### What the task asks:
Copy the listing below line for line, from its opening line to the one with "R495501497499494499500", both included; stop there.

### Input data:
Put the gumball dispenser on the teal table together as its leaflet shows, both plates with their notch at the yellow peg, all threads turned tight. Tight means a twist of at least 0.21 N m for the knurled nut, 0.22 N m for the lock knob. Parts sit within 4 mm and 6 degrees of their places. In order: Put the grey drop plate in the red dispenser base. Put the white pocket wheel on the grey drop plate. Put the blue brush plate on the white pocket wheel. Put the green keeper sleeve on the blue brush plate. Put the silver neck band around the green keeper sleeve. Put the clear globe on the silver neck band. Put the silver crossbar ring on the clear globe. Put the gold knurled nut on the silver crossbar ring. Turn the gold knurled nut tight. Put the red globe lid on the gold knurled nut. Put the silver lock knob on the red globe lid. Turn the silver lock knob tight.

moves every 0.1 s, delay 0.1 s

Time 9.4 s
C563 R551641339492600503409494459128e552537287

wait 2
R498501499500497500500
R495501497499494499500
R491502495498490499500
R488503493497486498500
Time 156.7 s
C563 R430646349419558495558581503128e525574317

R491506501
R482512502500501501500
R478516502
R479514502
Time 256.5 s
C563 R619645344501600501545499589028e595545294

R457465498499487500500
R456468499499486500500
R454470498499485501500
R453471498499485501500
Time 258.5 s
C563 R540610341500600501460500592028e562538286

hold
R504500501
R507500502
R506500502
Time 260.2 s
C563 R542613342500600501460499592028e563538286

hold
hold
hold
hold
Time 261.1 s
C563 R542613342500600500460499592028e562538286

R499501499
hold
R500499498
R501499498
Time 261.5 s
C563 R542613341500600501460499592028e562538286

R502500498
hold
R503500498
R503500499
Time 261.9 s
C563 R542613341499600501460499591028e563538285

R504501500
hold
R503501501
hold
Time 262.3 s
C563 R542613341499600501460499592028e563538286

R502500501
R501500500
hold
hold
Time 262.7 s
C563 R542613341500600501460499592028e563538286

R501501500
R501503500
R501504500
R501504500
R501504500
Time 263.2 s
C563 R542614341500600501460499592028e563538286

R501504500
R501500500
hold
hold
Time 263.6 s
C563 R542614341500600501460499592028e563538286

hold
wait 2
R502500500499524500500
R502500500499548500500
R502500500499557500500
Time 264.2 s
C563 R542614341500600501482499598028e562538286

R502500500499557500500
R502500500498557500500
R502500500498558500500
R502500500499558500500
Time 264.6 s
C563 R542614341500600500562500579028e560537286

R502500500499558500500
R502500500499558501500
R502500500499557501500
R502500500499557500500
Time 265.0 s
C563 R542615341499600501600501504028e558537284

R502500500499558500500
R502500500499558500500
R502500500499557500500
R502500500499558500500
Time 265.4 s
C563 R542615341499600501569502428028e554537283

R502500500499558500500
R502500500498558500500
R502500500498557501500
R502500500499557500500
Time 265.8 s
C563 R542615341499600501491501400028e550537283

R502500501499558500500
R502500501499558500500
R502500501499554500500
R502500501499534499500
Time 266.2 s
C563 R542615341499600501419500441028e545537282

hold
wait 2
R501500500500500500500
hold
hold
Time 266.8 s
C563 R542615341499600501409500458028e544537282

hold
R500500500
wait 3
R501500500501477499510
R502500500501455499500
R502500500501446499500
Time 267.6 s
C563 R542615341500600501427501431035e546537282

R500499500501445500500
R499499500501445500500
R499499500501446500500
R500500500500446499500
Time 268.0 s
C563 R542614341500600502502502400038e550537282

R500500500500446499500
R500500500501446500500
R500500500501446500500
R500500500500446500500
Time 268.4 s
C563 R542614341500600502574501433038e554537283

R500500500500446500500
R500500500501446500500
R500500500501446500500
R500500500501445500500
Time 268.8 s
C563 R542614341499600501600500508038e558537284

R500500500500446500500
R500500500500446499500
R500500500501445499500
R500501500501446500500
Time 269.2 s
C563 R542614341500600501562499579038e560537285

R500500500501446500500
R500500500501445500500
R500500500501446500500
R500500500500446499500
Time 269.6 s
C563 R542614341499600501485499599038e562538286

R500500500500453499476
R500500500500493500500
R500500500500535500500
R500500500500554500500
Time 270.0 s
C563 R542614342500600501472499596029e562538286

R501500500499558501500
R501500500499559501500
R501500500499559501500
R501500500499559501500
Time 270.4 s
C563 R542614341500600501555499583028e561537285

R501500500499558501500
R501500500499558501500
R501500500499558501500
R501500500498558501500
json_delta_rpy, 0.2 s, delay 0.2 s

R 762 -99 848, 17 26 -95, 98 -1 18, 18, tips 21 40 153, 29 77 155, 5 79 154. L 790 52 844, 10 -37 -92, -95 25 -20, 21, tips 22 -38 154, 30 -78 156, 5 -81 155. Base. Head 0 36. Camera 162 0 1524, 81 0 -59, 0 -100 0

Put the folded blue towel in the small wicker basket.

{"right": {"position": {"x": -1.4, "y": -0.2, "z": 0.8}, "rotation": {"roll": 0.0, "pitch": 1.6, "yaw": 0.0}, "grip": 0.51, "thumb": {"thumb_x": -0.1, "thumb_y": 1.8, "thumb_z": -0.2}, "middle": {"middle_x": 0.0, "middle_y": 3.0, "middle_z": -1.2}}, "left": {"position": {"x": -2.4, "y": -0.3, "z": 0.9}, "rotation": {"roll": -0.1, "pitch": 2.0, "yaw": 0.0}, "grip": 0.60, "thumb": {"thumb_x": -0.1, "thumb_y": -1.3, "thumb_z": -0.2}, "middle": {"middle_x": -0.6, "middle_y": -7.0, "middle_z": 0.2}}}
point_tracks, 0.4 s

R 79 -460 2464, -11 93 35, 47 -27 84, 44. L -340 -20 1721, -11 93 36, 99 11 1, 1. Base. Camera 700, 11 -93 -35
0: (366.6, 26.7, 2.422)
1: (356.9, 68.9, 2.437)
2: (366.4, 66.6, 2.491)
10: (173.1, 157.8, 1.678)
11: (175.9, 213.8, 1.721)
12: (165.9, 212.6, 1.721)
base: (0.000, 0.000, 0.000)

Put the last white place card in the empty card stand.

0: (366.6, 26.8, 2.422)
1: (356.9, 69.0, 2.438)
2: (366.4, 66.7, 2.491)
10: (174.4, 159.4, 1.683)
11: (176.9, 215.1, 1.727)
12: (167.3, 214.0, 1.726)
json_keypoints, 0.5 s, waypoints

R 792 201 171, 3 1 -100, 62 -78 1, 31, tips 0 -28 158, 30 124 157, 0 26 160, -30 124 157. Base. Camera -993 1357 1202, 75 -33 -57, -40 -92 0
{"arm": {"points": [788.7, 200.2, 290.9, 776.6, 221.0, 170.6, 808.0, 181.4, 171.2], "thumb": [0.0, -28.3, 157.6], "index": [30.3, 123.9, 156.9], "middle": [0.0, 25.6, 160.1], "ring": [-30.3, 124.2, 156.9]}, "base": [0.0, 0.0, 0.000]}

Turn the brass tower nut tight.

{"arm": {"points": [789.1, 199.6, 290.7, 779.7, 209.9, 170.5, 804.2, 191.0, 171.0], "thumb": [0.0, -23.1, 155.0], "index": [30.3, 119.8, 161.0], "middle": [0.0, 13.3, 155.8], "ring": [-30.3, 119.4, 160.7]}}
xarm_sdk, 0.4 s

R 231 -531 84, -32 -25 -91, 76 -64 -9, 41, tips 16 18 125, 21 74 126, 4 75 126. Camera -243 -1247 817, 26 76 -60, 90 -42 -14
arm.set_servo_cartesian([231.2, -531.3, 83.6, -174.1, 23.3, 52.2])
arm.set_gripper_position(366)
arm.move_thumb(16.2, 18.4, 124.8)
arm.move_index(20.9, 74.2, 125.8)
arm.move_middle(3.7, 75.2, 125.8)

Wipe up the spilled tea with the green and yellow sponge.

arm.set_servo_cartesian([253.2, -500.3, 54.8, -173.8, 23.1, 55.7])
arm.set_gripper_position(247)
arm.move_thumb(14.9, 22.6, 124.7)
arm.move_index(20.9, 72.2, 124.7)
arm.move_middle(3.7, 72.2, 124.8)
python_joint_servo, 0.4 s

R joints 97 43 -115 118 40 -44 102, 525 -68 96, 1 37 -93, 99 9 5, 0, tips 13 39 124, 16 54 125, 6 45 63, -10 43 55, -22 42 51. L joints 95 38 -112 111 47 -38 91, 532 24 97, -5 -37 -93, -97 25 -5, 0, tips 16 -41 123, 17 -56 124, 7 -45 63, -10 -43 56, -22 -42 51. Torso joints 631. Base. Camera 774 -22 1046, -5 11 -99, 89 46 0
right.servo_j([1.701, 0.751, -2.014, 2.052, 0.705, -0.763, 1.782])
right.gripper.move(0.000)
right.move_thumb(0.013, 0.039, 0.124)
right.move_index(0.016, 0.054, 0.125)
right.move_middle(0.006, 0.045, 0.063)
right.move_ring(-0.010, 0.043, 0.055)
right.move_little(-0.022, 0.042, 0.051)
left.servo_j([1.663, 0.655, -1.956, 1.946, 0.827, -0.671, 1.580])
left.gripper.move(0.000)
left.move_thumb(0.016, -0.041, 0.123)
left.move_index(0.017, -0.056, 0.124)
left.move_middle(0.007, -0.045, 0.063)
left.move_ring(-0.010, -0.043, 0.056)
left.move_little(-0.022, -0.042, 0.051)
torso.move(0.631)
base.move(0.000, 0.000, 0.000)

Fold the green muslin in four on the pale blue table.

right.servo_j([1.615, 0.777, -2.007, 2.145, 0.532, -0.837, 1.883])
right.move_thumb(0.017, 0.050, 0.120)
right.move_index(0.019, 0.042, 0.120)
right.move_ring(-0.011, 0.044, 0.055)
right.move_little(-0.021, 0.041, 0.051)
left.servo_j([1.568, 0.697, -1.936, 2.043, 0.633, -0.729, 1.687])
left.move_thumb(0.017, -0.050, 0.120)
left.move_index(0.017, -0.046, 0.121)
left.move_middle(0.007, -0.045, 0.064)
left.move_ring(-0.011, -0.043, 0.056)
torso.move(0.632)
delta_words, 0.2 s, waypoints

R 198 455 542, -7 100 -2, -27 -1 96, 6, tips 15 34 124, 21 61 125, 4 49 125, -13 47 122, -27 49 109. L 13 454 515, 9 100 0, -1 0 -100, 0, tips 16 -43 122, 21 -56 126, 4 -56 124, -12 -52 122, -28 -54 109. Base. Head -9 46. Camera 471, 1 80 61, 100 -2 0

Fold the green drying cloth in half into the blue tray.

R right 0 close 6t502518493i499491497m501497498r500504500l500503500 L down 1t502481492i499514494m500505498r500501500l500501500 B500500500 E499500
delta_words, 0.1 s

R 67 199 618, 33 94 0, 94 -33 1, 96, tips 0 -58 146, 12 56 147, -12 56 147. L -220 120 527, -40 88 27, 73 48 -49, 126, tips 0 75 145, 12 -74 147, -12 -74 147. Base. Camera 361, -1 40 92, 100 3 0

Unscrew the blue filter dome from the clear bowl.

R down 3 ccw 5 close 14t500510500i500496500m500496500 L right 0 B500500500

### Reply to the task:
Put the gumball dispenser on the teal table together as its leaflet shows, both plates with their notch at the yellow peg, all threads turned tight. Tight means a twist of at least 0.21 N m for the knurled nut, 0.22 N m for the lock knob. Parts sit within 4 mm and 6 degrees of their places. In order: Put the grey drop plate in the red dispenser base. Put the white pocket wheel on the grey drop plate. Put the blue brush plate on the white pocket wheel. Put the green keeper sleeve on the blue brush plate. Put the silver neck band around the green keeper sleeve. Put the clear globe on the silver neck band. Put the silver crossbar ring on the clear globe. Put the gold knurled nut on the silver crossbar ring. Turn the gold knurled nut tight. Put the red globe lid on the gold knurled nut. Put the silver lock knob on the red globe lid. Turn the silver lock knob tight.

moves every 0.1 s, delay 0.1 s

Time 9.4 s
C563 R551641339492600503409494459128e552537287

wait 2
R498501499500497500500
R495501497499494499500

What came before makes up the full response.